My father filed for divorce and custody when I was nine. It only made my mother rage all the more as she watched him pack his clothes, paints, brushes, canvases and stretchers. He moved to Soho in Manhattan, where he bought a loft with Fritz, leaving Tony, Nina, Jade and me alone in the emptiness of the house. My mother was miserable and desperate until she met the Intaglias, a family of religious fanatics that lived nearby. With them, she sought consolation and found a religious belief that embraced her confused passions and, even more important, showed her a way to help win permanent custody of her children. With the help of the Intaglias, she set out to prove that my father was a child molester.

For my mother, marriage and family were the most important things in life and, looking back, it seems she was trying everything in her power to hold on to my father by hurting him. I remember he used to tell us, “I swear, if I so much as showed admiration for a tree, Mommy would have it chopped down.”

But my mother's problems were not the problems of a normal woman; she was more deeply troubled than we ever really imagined. Young as I was, I couldn't begin to know how to help solve her problems. I only saw that my mother was totally different from the storybook mothers of my classmates. As good as her intentions may have been, I saw a mother who made us wear the same clothes every day to school, day in and day out until I was twelve—plaid skirt, blue sweater, wool socks and dowdy little leather shoes. She said she wanted us to be dressed the way she had when she went to boarding school in England.

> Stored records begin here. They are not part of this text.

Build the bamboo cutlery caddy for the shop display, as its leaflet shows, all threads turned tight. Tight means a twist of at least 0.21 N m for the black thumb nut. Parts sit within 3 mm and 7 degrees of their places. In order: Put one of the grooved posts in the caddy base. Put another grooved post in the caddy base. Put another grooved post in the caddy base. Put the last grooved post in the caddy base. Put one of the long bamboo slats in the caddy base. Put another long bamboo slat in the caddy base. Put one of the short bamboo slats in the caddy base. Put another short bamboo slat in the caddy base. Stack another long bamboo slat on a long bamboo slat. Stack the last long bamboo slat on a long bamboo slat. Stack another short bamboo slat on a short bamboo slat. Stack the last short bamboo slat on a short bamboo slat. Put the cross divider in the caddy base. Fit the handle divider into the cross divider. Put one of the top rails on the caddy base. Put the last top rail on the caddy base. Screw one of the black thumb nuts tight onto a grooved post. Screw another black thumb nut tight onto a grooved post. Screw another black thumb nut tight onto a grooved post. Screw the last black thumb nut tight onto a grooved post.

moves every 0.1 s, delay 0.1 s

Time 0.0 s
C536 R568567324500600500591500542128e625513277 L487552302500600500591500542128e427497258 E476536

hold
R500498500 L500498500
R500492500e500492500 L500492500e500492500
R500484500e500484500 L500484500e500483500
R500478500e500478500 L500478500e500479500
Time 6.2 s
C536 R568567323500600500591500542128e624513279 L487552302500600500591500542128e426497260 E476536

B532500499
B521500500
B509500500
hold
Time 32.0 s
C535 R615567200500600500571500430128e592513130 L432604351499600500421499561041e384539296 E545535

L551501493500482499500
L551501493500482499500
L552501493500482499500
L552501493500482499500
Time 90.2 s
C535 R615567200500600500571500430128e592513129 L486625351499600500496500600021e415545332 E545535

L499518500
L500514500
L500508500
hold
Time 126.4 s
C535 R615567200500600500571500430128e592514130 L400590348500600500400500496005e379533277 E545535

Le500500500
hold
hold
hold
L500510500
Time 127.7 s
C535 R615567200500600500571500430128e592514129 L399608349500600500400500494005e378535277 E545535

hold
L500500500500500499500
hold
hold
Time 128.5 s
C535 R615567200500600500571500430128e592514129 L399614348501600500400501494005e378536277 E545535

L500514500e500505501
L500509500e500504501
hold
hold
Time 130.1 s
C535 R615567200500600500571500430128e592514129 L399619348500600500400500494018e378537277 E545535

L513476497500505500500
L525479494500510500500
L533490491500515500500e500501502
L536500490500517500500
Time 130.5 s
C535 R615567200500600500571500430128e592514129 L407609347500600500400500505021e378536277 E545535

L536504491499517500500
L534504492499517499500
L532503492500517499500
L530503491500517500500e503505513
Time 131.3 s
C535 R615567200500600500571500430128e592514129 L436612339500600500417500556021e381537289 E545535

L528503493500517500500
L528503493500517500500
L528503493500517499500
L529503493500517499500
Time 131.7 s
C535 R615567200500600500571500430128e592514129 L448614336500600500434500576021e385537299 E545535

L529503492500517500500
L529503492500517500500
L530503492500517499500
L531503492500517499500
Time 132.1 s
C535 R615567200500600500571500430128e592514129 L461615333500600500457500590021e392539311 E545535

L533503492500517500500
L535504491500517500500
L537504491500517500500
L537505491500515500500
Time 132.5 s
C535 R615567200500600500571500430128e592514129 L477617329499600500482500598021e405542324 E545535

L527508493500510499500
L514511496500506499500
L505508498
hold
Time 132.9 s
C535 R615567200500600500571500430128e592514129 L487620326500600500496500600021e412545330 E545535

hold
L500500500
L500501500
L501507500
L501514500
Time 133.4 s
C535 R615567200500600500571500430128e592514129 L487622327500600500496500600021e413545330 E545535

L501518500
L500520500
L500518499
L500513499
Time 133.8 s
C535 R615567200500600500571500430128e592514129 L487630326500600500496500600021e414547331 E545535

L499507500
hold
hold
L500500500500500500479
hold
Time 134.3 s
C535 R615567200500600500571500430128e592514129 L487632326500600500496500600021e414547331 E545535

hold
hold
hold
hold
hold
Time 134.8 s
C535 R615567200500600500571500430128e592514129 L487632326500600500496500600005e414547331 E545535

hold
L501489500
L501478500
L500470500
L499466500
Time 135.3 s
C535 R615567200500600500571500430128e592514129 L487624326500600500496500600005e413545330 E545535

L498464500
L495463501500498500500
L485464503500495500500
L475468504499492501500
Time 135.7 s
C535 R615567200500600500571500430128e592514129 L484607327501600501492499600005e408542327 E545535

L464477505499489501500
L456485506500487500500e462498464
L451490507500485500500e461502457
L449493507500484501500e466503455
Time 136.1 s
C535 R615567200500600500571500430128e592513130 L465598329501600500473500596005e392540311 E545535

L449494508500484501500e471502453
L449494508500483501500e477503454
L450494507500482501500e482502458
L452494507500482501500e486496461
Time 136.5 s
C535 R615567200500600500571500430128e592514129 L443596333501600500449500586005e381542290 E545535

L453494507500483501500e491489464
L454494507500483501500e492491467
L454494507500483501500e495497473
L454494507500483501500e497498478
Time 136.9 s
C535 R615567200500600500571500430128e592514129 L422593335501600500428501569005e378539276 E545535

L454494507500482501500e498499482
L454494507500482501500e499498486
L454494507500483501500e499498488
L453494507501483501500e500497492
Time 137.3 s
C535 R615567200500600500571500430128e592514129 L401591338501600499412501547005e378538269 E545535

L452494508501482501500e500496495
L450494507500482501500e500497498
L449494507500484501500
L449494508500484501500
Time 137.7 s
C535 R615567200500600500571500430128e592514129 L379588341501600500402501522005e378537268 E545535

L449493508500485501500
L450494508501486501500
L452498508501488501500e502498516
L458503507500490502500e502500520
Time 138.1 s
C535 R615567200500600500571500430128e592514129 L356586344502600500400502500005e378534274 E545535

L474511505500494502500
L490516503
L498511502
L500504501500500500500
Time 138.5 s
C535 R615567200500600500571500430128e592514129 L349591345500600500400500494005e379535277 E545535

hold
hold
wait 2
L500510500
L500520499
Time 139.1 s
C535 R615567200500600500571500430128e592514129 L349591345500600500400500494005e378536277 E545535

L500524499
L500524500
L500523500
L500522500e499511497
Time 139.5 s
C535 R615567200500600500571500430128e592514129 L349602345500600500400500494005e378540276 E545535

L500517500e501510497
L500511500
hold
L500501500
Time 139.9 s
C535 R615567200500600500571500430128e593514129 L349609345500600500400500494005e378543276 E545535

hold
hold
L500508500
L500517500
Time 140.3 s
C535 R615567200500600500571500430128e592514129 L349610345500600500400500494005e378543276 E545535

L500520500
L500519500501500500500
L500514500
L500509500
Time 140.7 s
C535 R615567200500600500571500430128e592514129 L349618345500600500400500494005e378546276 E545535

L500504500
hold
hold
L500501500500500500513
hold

Because I was the eldest, I was prepared to do anything in my juvenile power to help my father get a good story for the courts and win the custody battle. Whenever one of my mother's long-winded sermons began to deteriorate into persecution tirades about my father,
New York and everyone else in the world who was against her, I tried to defend him, often losing my temper. I got hit with wooden clogs, locked in the cellar and pelted with flying corncobs. Every time she pulled me around by the hair, I would carefully brush out all the loose ones, put them into an envelope and save them for my father to use as evidence in court.

For two and a half years Nina, Tony, Jade and I lived through endless sessions with psychiatrists and social workers who tried to interpret what we told them and decide which parent would be better for us. My mother had preachers who had never met the family sign affidavits saying they had seen my father performing unnatural acts with us; one affidavit that I saw by accident said he had forced us to have sex with our dog.